World poised to hit 1.5 degrees a year earlier than expected: projections

While massive investments into clean energy technology continue across the globe, carbon dioxide emissions continue to rise to record levels, according to an annual accounting of human-made greenhouse gases relative to temperature targets.

Each year, the independent scientific consortium known as the Global Carbon Project (GCP) calculates how much greenhouse gas can be produced through human activity to keep below specific global warming trajectories. It says there’s now a 50:50 chance the world will exhaust the remaining carbon budget to keep warming below 1.5°C by 2031.

That’s a year earlier than last year’s projections.

Annual carbon dioxide emissions have gone up every year since the GCP started compiling the Global Carbon Budget in 2006, except during the COVID-19 pandemic and global financial crisis.

A thermal power station in front of solar energy panels
Coal is still the biggest source of carbon emissions, even as renewables enter global markets. Credit: owngarden via Getty Images

This year is no different. Projections indicate 36.8 billion tonnes of CO2 will be produced by year’s end, with increased emissions from each of the main pollution sources coal, oil and methane gas. Increases are largely driven by developing economic powerhouses China and India, with continued slow declines from the USA and Europe.

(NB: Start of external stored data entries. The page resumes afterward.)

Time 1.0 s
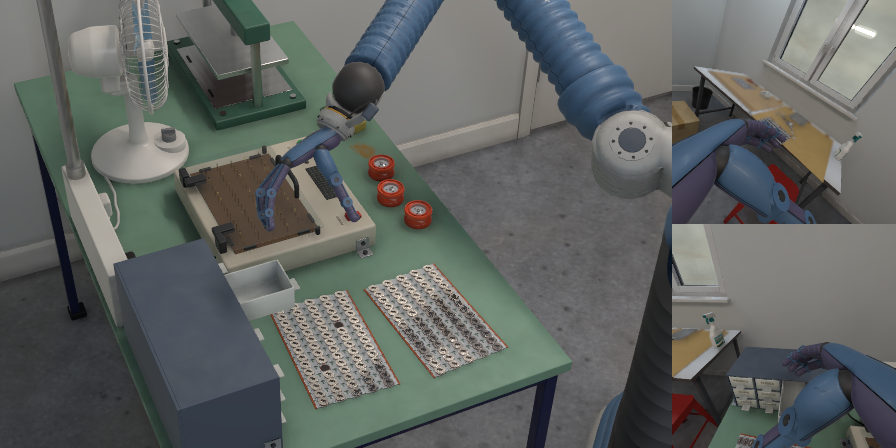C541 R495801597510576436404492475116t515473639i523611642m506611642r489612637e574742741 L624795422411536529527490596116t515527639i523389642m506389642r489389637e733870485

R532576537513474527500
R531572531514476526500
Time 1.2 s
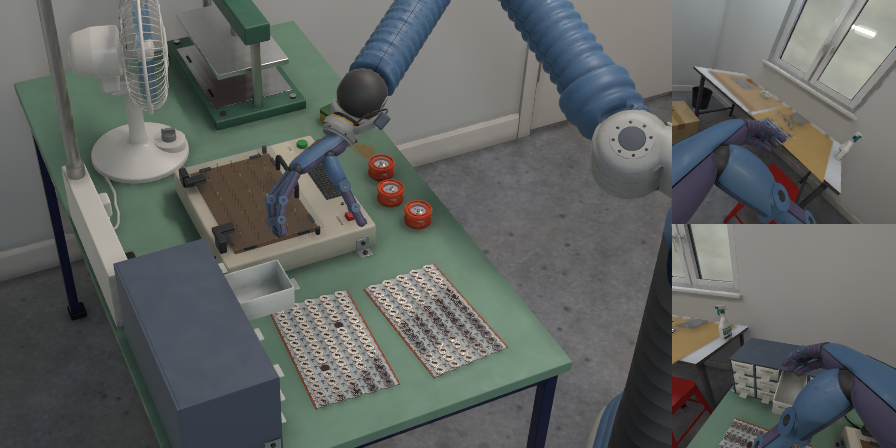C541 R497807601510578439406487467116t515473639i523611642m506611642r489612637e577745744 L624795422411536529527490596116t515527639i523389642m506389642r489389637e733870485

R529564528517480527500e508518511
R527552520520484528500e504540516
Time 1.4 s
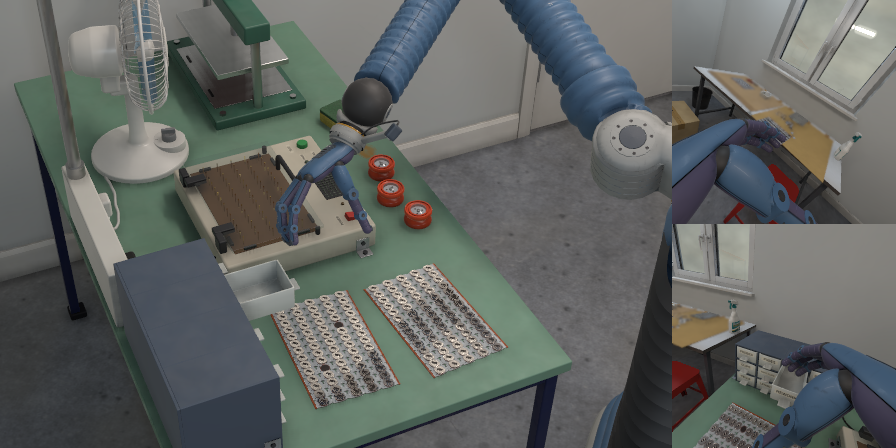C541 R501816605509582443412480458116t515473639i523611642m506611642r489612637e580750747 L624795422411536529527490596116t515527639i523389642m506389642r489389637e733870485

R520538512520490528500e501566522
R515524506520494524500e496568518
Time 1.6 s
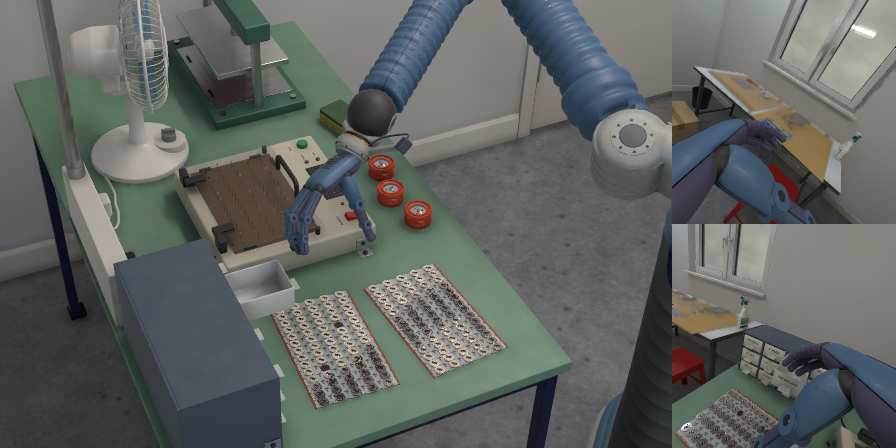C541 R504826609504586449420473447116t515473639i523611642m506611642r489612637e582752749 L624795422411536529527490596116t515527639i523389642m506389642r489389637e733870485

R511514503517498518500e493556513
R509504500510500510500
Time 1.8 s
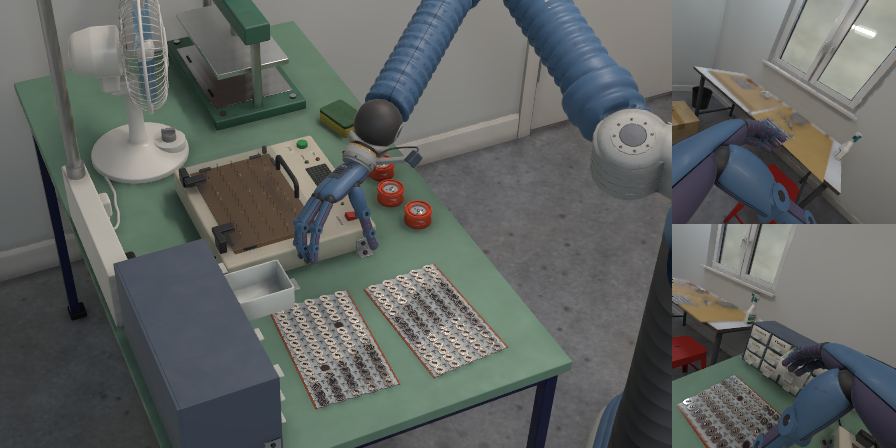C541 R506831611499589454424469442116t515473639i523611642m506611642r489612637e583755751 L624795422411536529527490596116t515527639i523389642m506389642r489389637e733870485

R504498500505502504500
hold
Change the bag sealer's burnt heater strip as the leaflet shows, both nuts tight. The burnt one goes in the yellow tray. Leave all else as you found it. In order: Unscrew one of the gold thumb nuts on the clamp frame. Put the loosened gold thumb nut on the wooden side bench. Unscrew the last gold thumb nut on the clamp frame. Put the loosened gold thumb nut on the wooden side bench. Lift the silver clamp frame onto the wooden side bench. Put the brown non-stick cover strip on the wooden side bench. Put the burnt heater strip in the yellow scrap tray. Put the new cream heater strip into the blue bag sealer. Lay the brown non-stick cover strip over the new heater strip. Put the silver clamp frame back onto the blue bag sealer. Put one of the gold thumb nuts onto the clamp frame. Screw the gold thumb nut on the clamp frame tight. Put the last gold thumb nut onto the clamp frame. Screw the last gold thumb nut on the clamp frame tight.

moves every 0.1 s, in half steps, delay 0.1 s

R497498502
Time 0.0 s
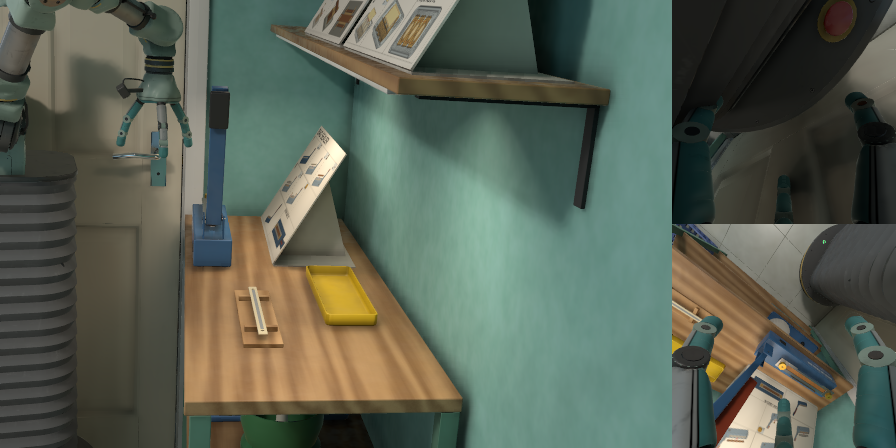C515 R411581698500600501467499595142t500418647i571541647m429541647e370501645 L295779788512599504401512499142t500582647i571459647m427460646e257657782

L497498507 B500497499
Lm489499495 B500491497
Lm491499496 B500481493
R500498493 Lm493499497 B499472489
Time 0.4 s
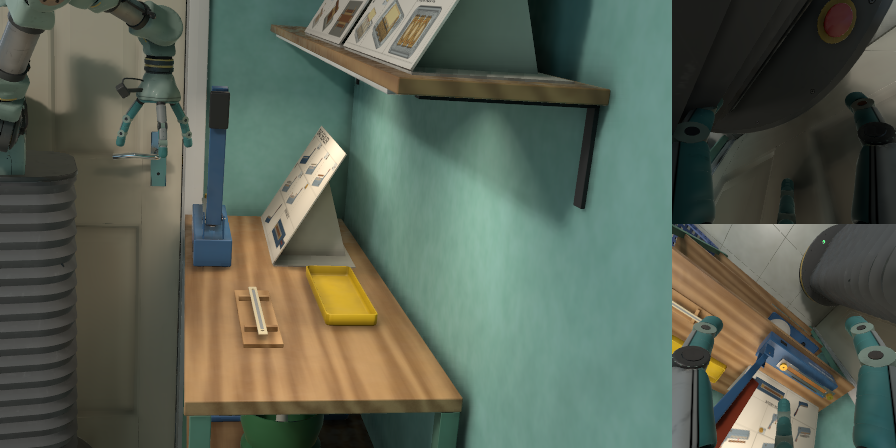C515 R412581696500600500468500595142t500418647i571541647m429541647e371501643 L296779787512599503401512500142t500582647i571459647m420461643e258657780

That’s a 1.1% increase on 2022 levels, though an uncertainty range from 0.0-2.1% means this year may mark an annual emissions peak.

Even if that’s the case, the trajectory for the planet it still grim.

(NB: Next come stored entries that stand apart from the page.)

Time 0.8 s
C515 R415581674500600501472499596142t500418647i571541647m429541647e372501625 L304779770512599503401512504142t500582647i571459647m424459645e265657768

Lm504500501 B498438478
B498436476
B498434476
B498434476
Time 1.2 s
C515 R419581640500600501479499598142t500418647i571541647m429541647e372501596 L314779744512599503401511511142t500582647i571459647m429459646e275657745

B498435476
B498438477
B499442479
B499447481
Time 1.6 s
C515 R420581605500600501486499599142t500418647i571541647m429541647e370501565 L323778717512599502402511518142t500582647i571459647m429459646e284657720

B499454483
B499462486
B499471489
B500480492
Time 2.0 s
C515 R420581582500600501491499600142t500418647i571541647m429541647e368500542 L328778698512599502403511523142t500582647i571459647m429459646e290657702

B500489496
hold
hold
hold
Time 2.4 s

The Paris Climate Agreement, signed in 2015, aspires to keep global average temperatures at no more than 1.5°C above pre-industrial levels. But the amount of carbon dioxide pumped into the atmosphere this year, combined with refinements into the behaviour of the planet’s carbon cycle, has brought the anticipated date that figure will be reached forward by a year.

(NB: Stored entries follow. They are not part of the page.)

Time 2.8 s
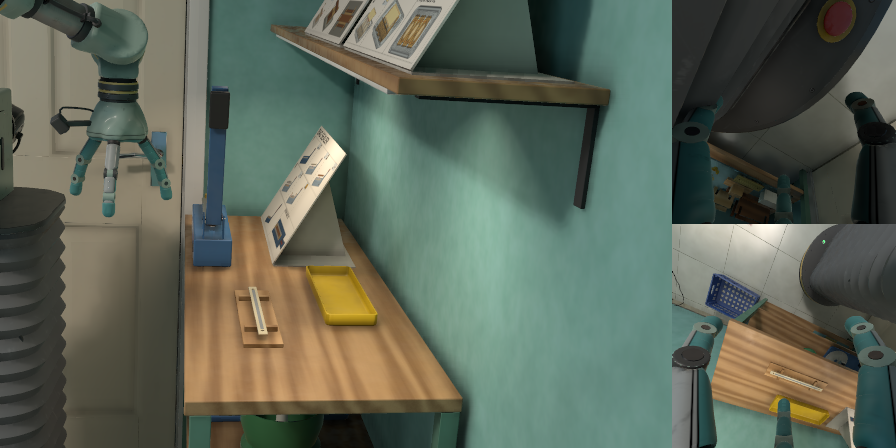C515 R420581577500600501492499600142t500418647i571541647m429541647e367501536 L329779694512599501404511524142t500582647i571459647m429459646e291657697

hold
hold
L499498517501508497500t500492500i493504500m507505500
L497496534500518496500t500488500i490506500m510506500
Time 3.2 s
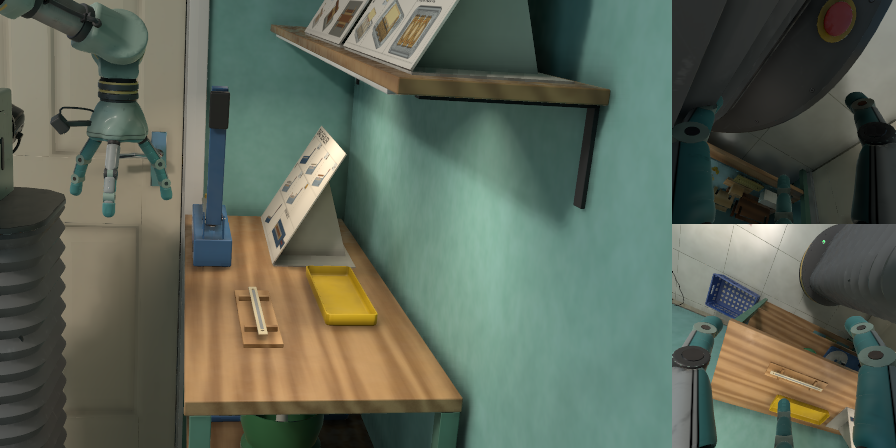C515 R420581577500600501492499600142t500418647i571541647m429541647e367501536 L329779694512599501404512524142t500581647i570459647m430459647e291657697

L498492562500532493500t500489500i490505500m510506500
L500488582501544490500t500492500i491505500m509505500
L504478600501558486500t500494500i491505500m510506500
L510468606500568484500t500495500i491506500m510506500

Global Carbon Budget Projected timelines

 2022 GCB2023 GCB
1.5*~2032 (9 years)~2031 (7)
1.7*~2041 (18)~2039 (15)
1.9*~2053 (30)~ 2052 (28)
*50% chance of reaching temperature above pre-industrial levels, based on current emissions.

Among other estimates, carbon dioxide is expected to reach an atmospheric concentration of about 419.3 parts per million this year – about 51% greater than pre-industrial levels.

Why does a carbon budget matter?

Carbon budgeting is a valuable tool for policymakers and the public to understand efforts to cut greenhouse gas emissions, most of which are carbon-based (carbon dioxide and methane) and released from the burning of coal, oil and gas.

Each year, the Global Carbon Project assesses the world’s carbon emission sources, and sinks,  to calculate how much carbon is left in the budget to keep global average temperatures below particular thresholds – typically 1.5, 1.7 and 1.9°C above pre-industrial levels.

A graph showing annual increase in global carbon dioxide emissions
Annual Global Fossil Carbon Dioxide Emissions. Credit: Global Carbon Project.

Once that carbon allowance is exhausted, no more can be produced – in net terms – if the planet is to remain under one of these temperature thresholds.

While there are many potent greenhouse gases, carbon dioxide is a particularly important marker as it potentially lasts thousands of years in the atmosphere.

“The remaining carbon budget is giving you a reality check,” says Dr Pep Canadell, the chief research scientist of the CSIRO and executive director of the Global Carbon Project.

That reality check is effectively a map to the future that governments, working together, can alter course for a faster or slower decline in greenhouse gas emissions.

At the same time, Canadell highlights the uncertain road ahead for carbon reduction.

“Overall, it’s a strong, pessimistic view in the sense that even if we were to actually pick next year [as an emissions peak], it won’t be a ‘peak and decline’ as these emissions [reduction] scenarios that we’re talking about are really asking for.

“We need to really go many notches up [with] how aggressive we go into this climate policy development and implementation, tracking and verification of what’s been done.”

Graph showing increases over time in carbon emissions from coal, oil, gas and other sources.
Credit: Global Carbon Project

Tracking toward 1.5°C

Carbon concentrated in the atmosphere is highly potent – capable of trapping heat from the Earth’s surface and reflecting it back.

Alongside carbon budgeting is the concept of ‘net zero’ – an important marker indicating a point where every carbon molecule produced by human activity is removed from the atmosphere through other means. At net zero, global temperatures should begin to stabilise, and the budget helps plot a trajectory towards this target, but achieving that requires an orderly scale-down on polluting activity.

But based on current activity, the world would need to decrease its carbon dioxide output by an average of 1.5 gigatonnes every year up until 2050. That’s a figure close to the reductions seen in 2020, when much of the world locked down due to COVID-19.

Even with 26 developed economies continuing to decrease their emissions while growing their economies, and large nations like China continue to scale back their annual growth (though it is still increasing), it’s likely net zero will be reached at 1.7 or 2 degrees of warming, from which point substantial carbon removal would be required to bring temperatures back below 1.5°C.